Tout contact rompu avec M-A. La vraie raison : ce feu où j’ai jeté mes carnets. Pas tant pour leur contenu que pour le sacrifice. La perte inconsolable. Le chantage — réel ou imaginaire. “Écrire ou vivre.”

Pas de rancune. L’incompréhension, l’égoïsme — le sien, le mien. Ce jour-là j’ai cru tout perdre. Vingt ans sans écrire. J’ai choisi de vivre, et ce fut un calvaire. Plus de filet, plus d’amortisseur. J’ai dévalé ces années à m’en cabosser le corps entier.

M-A, j’espère, vit la vie qu’elle voulait. Moi, il m’arrive d’avoir envie de tout détruire. Appuyer sur “suppr”. M’effacer. Juliet n’aide pas. Ni ce crépuscule de septembre.

Le silence, je le supporte. C’est l’impossibilité de parler qui m’écrase.

Tout contact rompu avec M. Je n’ai pas envie de nouvelles. La curiosité se lève, retombe en dégoût. L’affection reste, étouffée.

Perdre le contact est ma spécialité. Je n’attends pas qu’on m’écrive. C’est une discipline. Une préparation. On meurt seul.

De Juliet j’ai retenu l’ennui. Lire la même chose, sans fin, sous tant de formes. Aussitôt la peur que mes textes fassent pareil.

Ce qu’il manque — et je n’ai pas le droit de dire “il manque” — ce sont les moments quotidiens, pris dans la réalité. Trop rares.

C’est ce que j’aime chez Léautaud, chez Calaferte : l’attendrissement, les animaux, les colères, les injustices. Un visage humain qui traverse.
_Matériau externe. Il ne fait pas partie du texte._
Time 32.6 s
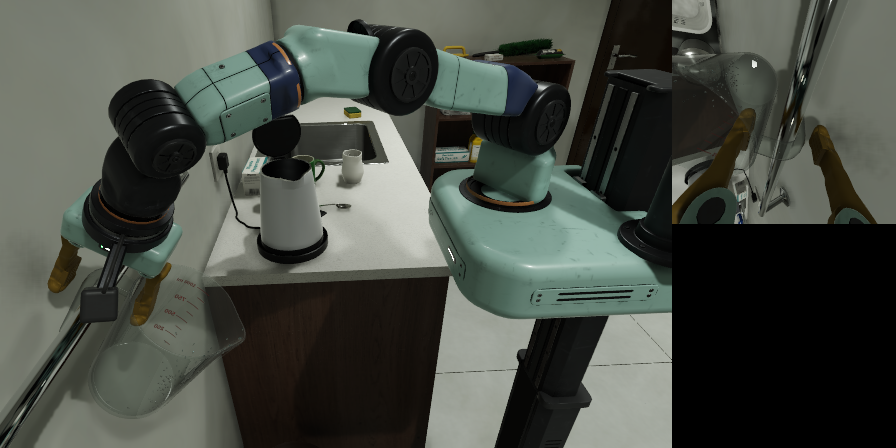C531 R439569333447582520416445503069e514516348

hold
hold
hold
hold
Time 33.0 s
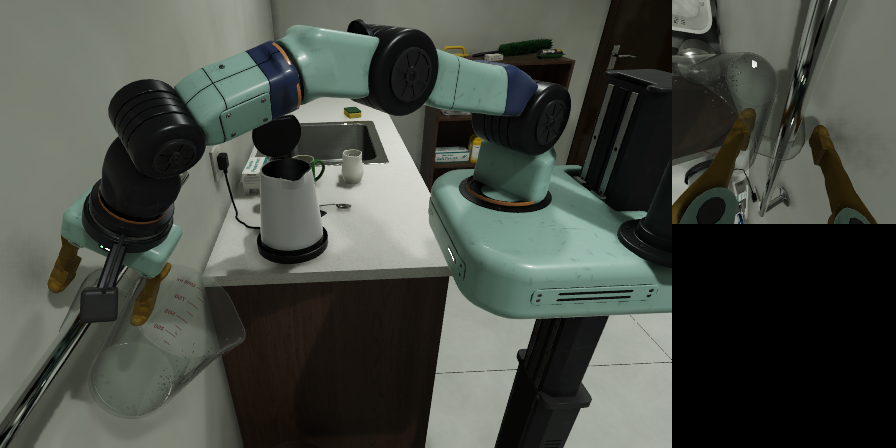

Dans Ténèbres en Terre froide, rien de tout cela.

Je me souviens de G., et de M.H lorsqu’elles parlaient de Juliet. Cette emprise qu’elles convoquaient sous couvert de sentiments maternels. C’était leur écrivain, comme on aurait pu dire c’était leur enfant. Détestable.

Comme ces mères qui veulent garder leurs fils pour elles seules. Leur victoire : qu’aucune autre femme ne puisse jamais les remplacer. À moins que les fils ne se retournent, les massacrent pour en finir.

Inventaire des violences. Toujours le même chemin. Pas de nostalgie. Juste une énergie perdue, une résistance qui tourne à vide.

Ne pas avoir écrit pendant vingt ans explique sans doute le décalage que je ressens avec ceux qui se targuent d’écrire. Comme si ce silence avait été un passage obligé. Ce qui est sûrement idiot.

J’ai laissé Juliet pour Bernhard. Perturbations. Un médecin et son fils traversent une région autrichienne, croisent des figures de folie et de ruine. Le livre culmine dans la logorrhée du prince Saurau, enfermé dans son château.

Je l’avais lu dans les années 80. Cette fois, en le reprenant, une sensation étrange : comme une mise au point télémétrique. On croit atteindre la netteté, puis tout se brouille.

Relire est essentiel. Relire autrement, encore plus.